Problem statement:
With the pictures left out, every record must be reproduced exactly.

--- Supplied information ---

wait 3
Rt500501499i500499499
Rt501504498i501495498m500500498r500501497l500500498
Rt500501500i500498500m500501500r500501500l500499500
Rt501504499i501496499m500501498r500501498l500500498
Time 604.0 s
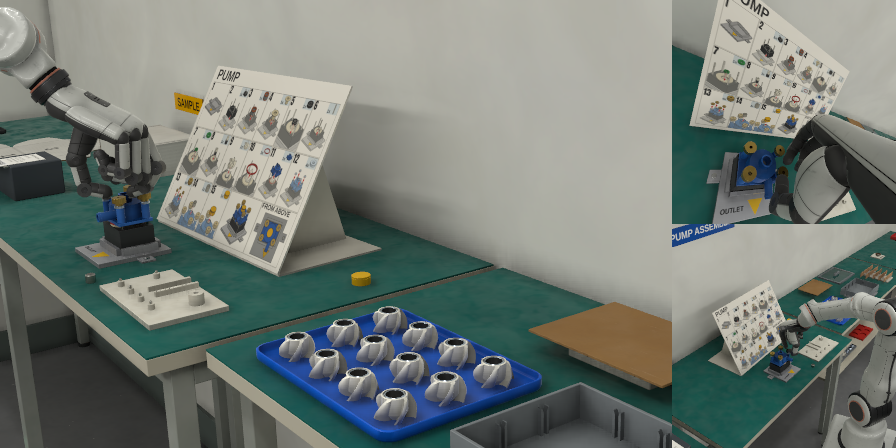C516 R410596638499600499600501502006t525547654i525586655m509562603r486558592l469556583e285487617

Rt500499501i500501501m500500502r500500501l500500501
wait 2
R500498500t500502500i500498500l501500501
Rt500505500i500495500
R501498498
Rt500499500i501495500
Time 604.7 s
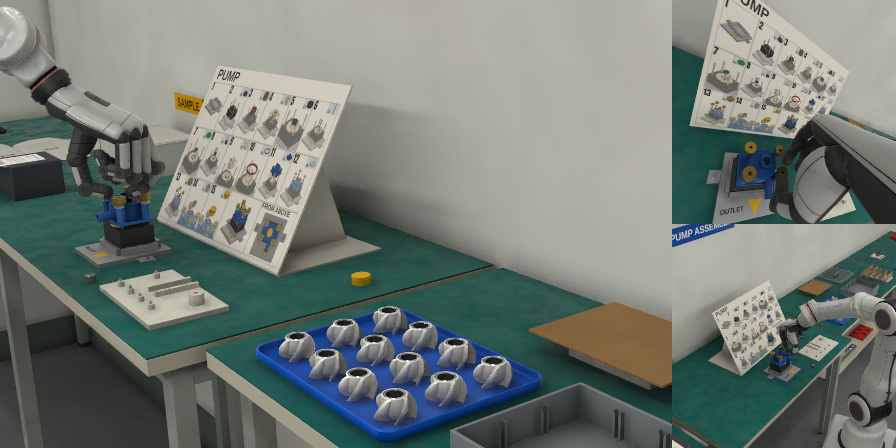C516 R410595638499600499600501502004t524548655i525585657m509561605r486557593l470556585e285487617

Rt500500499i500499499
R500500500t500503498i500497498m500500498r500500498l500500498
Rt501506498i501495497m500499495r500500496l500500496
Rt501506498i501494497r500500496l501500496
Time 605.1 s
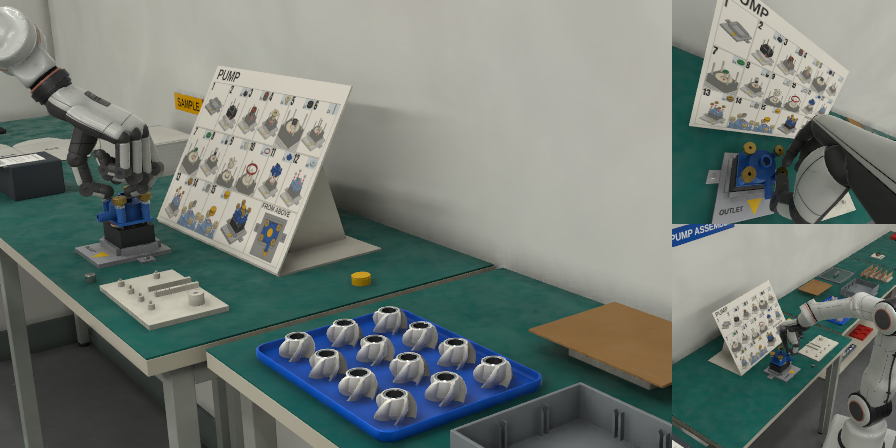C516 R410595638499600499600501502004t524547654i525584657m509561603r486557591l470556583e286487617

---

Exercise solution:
wait 3
Rt500501499i500499499
Rt501504498i501495498m500500498r500501497l500500498
Rt500501500i500498500m500501500r500501500l500499500
Rt501504499i501496499m500501498r500501498l500500498
Time 604.0 s
C516 R410596638499600499600501502006t525547654i525586655m509562603r486558592l469556583e285487617

Rt500499501i500501501m500500502r500500501l500500501
wait 2
R500498500t500502500i500498500l501500501
Rt500505500i500495500
R501498498
Rt500499500i501495500
Time 604.7 s
C516 R410595638499600499600501502004t524548655i525585657m509561605r486557593l470556585e285487617

Rt500500499i500499499
R500500500t500503498i500497498m500500498r500500498l500500498
Rt501506498i501495497m500499495r500500496l500500496
Rt501506498i501494497r500500496l501500496
Time 605.1 s
C516 R410595638499600499600501502004t524547654i525584657m509561603r486557591l470556583e286487617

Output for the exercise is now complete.